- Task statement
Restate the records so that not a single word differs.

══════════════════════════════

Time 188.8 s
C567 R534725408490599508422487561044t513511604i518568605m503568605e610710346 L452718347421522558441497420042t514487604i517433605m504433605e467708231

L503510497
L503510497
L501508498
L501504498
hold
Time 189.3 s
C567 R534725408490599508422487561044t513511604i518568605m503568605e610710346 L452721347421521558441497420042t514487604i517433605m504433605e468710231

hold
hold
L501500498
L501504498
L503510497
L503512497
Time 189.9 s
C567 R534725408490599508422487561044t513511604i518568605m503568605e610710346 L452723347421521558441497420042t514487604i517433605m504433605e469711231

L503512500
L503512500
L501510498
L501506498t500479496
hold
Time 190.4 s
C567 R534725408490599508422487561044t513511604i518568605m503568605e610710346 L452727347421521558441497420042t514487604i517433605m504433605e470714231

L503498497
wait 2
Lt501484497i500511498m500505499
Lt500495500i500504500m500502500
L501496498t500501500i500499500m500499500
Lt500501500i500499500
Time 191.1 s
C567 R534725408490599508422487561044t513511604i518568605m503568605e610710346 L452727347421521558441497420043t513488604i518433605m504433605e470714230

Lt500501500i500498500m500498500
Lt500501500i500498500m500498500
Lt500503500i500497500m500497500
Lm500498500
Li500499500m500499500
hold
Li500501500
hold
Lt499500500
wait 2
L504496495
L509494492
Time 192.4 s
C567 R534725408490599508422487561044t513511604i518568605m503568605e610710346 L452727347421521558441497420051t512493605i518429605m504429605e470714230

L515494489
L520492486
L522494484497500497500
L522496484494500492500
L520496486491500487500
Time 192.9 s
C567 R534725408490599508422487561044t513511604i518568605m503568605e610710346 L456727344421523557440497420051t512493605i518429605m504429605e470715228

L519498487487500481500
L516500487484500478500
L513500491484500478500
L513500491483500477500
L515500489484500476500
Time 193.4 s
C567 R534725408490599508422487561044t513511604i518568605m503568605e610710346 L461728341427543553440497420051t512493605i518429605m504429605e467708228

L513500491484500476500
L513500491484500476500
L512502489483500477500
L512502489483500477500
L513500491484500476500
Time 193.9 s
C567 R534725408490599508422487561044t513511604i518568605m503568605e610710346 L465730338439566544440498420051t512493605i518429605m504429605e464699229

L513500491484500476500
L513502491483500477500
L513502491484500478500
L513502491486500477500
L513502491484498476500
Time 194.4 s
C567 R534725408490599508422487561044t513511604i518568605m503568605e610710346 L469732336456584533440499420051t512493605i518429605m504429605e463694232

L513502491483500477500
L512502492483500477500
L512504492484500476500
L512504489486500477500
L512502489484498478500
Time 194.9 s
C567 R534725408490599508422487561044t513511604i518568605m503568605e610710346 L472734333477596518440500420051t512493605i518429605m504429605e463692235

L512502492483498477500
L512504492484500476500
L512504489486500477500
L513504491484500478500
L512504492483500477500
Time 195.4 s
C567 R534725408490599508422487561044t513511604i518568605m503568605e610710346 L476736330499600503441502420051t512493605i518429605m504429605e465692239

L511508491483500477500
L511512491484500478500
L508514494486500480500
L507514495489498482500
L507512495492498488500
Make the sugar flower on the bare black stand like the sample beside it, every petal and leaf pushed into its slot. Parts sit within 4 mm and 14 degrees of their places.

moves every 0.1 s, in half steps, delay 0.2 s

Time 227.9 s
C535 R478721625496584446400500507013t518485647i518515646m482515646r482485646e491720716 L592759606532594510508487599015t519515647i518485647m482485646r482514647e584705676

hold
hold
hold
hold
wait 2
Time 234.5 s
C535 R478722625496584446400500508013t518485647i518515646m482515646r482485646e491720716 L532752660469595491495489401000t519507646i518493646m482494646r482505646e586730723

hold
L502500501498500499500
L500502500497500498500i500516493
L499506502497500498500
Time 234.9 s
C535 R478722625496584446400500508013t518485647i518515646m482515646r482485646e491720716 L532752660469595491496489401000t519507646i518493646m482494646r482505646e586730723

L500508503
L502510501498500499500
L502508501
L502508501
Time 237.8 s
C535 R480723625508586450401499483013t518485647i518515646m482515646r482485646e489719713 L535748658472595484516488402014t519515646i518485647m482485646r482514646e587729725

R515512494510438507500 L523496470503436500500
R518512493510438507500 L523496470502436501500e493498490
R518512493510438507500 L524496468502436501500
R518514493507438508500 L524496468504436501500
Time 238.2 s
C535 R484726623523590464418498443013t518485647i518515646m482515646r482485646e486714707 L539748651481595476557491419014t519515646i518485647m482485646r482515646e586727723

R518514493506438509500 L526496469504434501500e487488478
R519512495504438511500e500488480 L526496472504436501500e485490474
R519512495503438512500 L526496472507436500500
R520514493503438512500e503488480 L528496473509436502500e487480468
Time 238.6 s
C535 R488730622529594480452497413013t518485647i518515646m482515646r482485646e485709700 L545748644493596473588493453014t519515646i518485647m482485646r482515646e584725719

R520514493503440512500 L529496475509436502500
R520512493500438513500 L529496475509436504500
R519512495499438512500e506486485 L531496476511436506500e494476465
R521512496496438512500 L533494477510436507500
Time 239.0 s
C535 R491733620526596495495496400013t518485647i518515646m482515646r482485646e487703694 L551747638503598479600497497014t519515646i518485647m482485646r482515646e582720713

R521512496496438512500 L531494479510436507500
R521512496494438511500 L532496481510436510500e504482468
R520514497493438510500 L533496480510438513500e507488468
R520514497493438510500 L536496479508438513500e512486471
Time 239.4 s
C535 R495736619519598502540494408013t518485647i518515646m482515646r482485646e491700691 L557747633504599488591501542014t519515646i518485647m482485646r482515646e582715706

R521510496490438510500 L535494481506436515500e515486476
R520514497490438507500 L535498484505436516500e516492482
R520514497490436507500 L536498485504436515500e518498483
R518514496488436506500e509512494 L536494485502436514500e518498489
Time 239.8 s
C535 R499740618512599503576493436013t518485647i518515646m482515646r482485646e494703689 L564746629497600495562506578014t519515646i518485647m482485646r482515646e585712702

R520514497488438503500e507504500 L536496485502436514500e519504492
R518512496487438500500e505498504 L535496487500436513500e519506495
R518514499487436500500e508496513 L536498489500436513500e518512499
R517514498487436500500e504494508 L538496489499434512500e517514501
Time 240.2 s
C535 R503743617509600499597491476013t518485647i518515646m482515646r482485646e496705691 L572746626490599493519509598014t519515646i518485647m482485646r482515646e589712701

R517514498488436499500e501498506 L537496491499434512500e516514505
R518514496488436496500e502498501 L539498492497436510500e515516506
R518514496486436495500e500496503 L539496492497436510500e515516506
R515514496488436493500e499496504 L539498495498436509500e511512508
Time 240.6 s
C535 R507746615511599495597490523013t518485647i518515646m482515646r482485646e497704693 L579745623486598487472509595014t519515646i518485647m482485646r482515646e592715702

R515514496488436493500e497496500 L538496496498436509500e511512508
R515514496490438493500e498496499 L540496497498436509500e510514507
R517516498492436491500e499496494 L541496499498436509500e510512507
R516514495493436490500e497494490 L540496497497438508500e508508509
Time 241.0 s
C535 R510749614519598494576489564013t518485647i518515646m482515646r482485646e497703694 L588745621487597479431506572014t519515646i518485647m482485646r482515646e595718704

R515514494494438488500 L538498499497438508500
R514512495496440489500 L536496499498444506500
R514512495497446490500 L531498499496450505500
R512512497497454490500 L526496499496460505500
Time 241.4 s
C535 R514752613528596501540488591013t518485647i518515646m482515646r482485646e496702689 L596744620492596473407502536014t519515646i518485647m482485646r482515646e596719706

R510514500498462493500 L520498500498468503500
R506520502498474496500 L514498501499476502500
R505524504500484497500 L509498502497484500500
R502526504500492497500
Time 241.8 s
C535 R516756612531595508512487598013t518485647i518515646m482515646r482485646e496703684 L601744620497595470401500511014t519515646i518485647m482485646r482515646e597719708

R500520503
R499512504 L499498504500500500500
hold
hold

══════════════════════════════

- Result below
Time 188.8 s
C567 R534725408490599508422487561044t513511604i518568605m503568605e610710346 L452718347421522558441497420042t514487604i517433605m504433605e467708231

L503510497
L503510497
L501508498
L501504498
hold
Time 189.3 s
C567 R534725408490599508422487561044t513511604i518568605m503568605e610710346 L452721347421521558441497420042t514487604i517433605m504433605e468710231

hold
hold
L501500498
L501504498
L503510497
L503512497
Time 189.9 s
C567 R534725408490599508422487561044t513511604i518568605m503568605e610710346 L452723347421521558441497420042t514487604i517433605m504433605e469711231

L503512500
L503512500
L501510498
L501506498t500479496
hold
Time 190.4 s
C567 R534725408490599508422487561044t513511604i518568605m503568605e610710346 L452727347421521558441497420042t514487604i517433605m504433605e470714231

L503498497
wait 2
Lt501484497i500511498m500505499
Lt500495500i500504500m500502500
L501496498t500501500i500499500m500499500
Lt500501500i500499500
Time 191.1 s
C567 R534725408490599508422487561044t513511604i518568605m503568605e610710346 L452727347421521558441497420043t513488604i518433605m504433605e470714230

Lt500501500i500498500m500498500
Lt500501500i500498500m500498500
Lt500503500i500497500m500497500
Lm500498500
Li500499500m500499500
hold
Li500501500
hold
Lt499500500
wait 2
L504496495
L509494492
Time 192.4 s
C567 R534725408490599508422487561044t513511604i518568605m503568605e610710346 L452727347421521558441497420051t512493605i518429605m504429605e470714230

L515494489
L520492486
L522494484497500497500
L522496484494500492500
L520496486491500487500
Time 192.9 s
C567 R534725408490599508422487561044t513511604i518568605m503568605e610710346 L456727344421523557440497420051t512493605i518429605m504429605e470715228

L519498487487500481500
L516500487484500478500
L513500491484500478500
L513500491483500477500
L515500489484500476500
Time 193.4 s
C567 R534725408490599508422487561044t513511604i518568605m503568605e610710346 L461728341427543553440497420051t512493605i518429605m504429605e467708228

L513500491484500476500
L513500491484500476500
L512502489483500477500
L512502489483500477500
L513500491484500476500
Time 193.9 s
C567 R534725408490599508422487561044t513511604i518568605m503568605e610710346 L465730338439566544440498420051t512493605i518429605m504429605e464699229

L513500491484500476500
L513502491483500477500
L513502491484500478500
L513502491486500477500
L513502491484498476500
Time 194.4 s
C567 R534725408490599508422487561044t513511604i518568605m503568605e610710346 L469732336456584533440499420051t512493605i518429605m504429605e463694232

L513502491483500477500
L512502492483500477500
L512504492484500476500
L512504489486500477500
L512502489484498478500
Time 194.9 s
C567 R534725408490599508422487561044t513511604i518568605m503568605e610710346 L472734333477596518440500420051t512493605i518429605m504429605e463692235

L512502492483498477500
L512504492484500476500
L512504489486500477500
L513504491484500478500
L512504492483500477500
Time 195.4 s
C567 R534725408490599508422487561044t513511604i518568605m503568605e610710346 L476736330499600503441502420051t512493605i518429605m504429605e465692239

L511508491483500477500
L511512491484500478500
L508514494486500480500
L507514495489498482500
L507512495492498488500
Make the sugar flower on the bare black stand like the sample beside it, every petal and leaf pushed into its slot. Parts sit within 4 mm and 14 degrees of their places.

moves every 0.1 s, in half steps, delay 0.2 s

Time 227.9 s
C535 R478721625496584446400500507013t518485647i518515646m482515646r482485646e491720716 L592759606532594510508487599015t519515647i518485647m482485646r482514647e584705676

hold
hold
hold
hold
wait 2
Time 234.5 s
C535 R478722625496584446400500508013t518485647i518515646m482515646r482485646e491720716 L532752660469595491495489401000t519507646i518493646m482494646r482505646e586730723

hold
L502500501498500499500
L500502500497500498500i500516493
L499506502497500498500
Time 234.9 s
C535 R478722625496584446400500508013t518485647i518515646m482515646r482485646e491720716 L532752660469595491496489401000t519507646i518493646m482494646r482505646e586730723

L500508503
L502510501498500499500
L502508501
L502508501
Time 237.8 s
C535 R480723625508586450401499483013t518485647i518515646m482515646r482485646e489719713 L535748658472595484516488402014t519515646i518485647m482485646r482514646e587729725

R515512494510438507500 L523496470503436500500
R518512493510438507500 L523496470502436501500e493498490
R518512493510438507500 L524496468502436501500
R518514493507438508500 L524496468504436501500
Time 238.2 s
C535 R484726623523590464418498443013t518485647i518515646m482515646r482485646e486714707 L539748651481595476557491419014t519515646i518485647m482485646r482515646e586727723

R518514493506438509500 L526496469504434501500e487488478
R519512495504438511500e500488480 L526496472504436501500e485490474
R519512495503438512500 L526496472507436500500
R520514493503438512500e503488480 L528496473509436502500e487480468
Time 238.6 s
C535 R488730622529594480452497413013t518485647i518515646m482515646r482485646e485709700 L545748644493596473588493453014t519515646i518485647m482485646r482515646e584725719

R520514493503440512500 L529496475509436502500
R520512493500438513500 L529496475509436504500
R519512495499438512500e506486485 L531496476511436506500e494476465
R521512496496438512500 L533494477510436507500
Time 239.0 s
C535 R491733620526596495495496400013t518485647i518515646m482515646r482485646e487703694 L551747638503598479600497497014t519515646i518485647m482485646r482515646e582720713

R521512496496438512500 L531494479510436507500
R521512496494438511500 L532496481510436510500e504482468
R520514497493438510500 L533496480510438513500e507488468
R520514497493438510500 L536496479508438513500e512486471
Time 239.4 s
C535 R495736619519598502540494408013t518485647i518515646m482515646r482485646e491700691 L557747633504599488591501542014t519515646i518485647m482485646r482515646e582715706

R521510496490438510500 L535494481506436515500e515486476
R520514497490438507500 L535498484505436516500e516492482
R520514497490436507500 L536498485504436515500e518498483
R518514496488436506500e509512494 L536494485502436514500e518498489
Time 239.8 s
C535 R499740618512599503576493436013t518485647i518515646m482515646r482485646e494703689 L564746629497600495562506578014t519515646i518485647m482485646r482515646e585712702

R520514497488438503500e507504500 L536496485502436514500e519504492
R518512496487438500500e505498504 L535496487500436513500e519506495
R518514499487436500500e508496513 L536498489500436513500e518512499
R517514498487436500500e504494508 L538496489499434512500e517514501
Time 240.2 s
C535 R503743617509600499597491476013t518485647i518515646m482515646r482485646e496705691 L572746626490599493519509598014t519515646i518485647m482485646r482515646e589712701

R517514498488436499500e501498506 L537496491499434512500e516514505
R518514496488436496500e502498501 L539498492497436510500e515516506
R518514496486436495500e500496503 L539496492497436510500e515516506
R515514496488436493500e499496504 L539498495498436509500e511512508
Time 240.6 s
C535 R507746615511599495597490523013t518485647i518515646m482515646r482485646e497704693 L579745623486598487472509595014t519515646i518485647m482485646r482515646e592715702

R515514496488436493500e497496500 L538496496498436509500e511512508
R515514496490438493500e498496499 L540496497498436509500e510514507
R517516498492436491500e499496494 L541496499498436509500e510512507
R516514495493436490500e497494490 L540496497497438508500e508508509
Time 241.0 s
C535 R510749614519598494576489564013t518485647i518515646m482515646r482485646e497703694 L588745621487597479431506572014t519515646i518485647m482485646r482515646e595718704

R515514494494438488500 L538498499497438508500
R514512495496440489500 L536496499498444506500
R514512495497446490500 L531498499496450505500
R512512497497454490500 L526496499496460505500
Time 241.4 s
C535 R514752613528596501540488591013t518485647i518515646m482515646r482485646e496702689 L596744620492596473407502536014t519515646i518485647m482485646r482515646e596719706

R510514500498462493500 L520498500498468503500
R506520502498474496500 L514498501499476502500
R505524504500484497500 L509498502497484500500
R502526504500492497500
Time 241.8 s
C535 R516756612531595508512487598013t518485647i518515646m482515646r482485646e496703684 L601744620497595470401500511014t519515646i518485647m482485646r482515646e597719708

R500520503
R499512504 L499498504500500500500
hold
hold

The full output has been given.